Irish coach Riet Kuper, in Dublin over the weekend for the Irish Hockey Association's reception in honour of the senior squad's qualification for next year's World Cup finals, has expressed her belief that Ireland will survive Lithuania's appeal to the International Hockey Federation (FIH) against the decision to replay their penalty strokes "victory" at the qualifier.
"I am absolutely confident, in my opinion there is no way they can overturn what was decided at the tournament. How they will deal with Lithuania breaking the rules I don't know, but that is nothing to do with us," she said in reference to the Lithuanian's refusal to replay the strokes shoot-out.
"Remember, this has gone to a disciplinary committee, not a 'protest' committee, so because Lithuania were disqualified from the tournament it means there may be other consequences for them - that is normally what happens."

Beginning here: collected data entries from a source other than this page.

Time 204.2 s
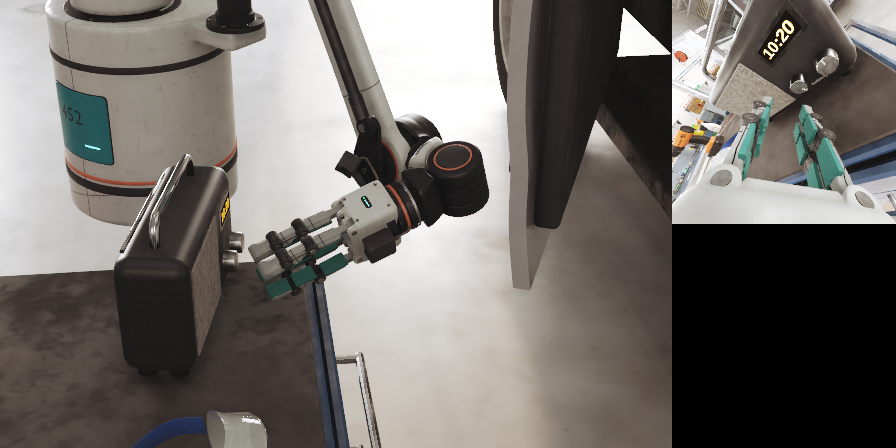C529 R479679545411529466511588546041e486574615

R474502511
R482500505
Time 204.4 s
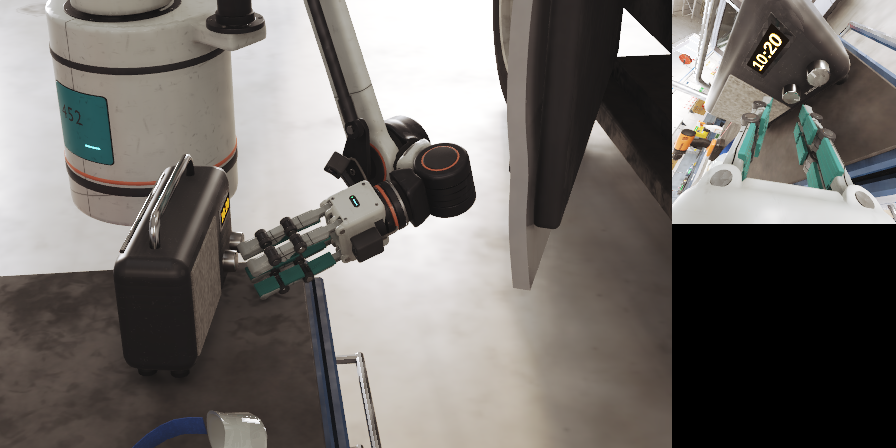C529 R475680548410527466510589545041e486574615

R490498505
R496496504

IHA President Joan McCloy also spoke of her confidence in Ireland retaining their World Cup place but several players and some officials privately admitted that they feared the outcome of the November 28th appeal, suspecting that the FIH would attempt to give Lithuania another chance at qualifying because of the outcry in some quarters over their treatment.
On the club scene it proved a difficult weekend for Leinster's top three teams, with Hermes beating Railway Union by just a single goal, Old Alexandra drawing 0-0 with Genesis and Loreto losing 1-0 to Pembroke Wanderers, thanks to a Sarah Clarke goal.
Linda Caulfield got Hermes' winning goal late in the first half, but Railway, for whom schoolgirls Beth Maguire, Kate Dillon and Emma Smyth rose to the occasion, battled courageously.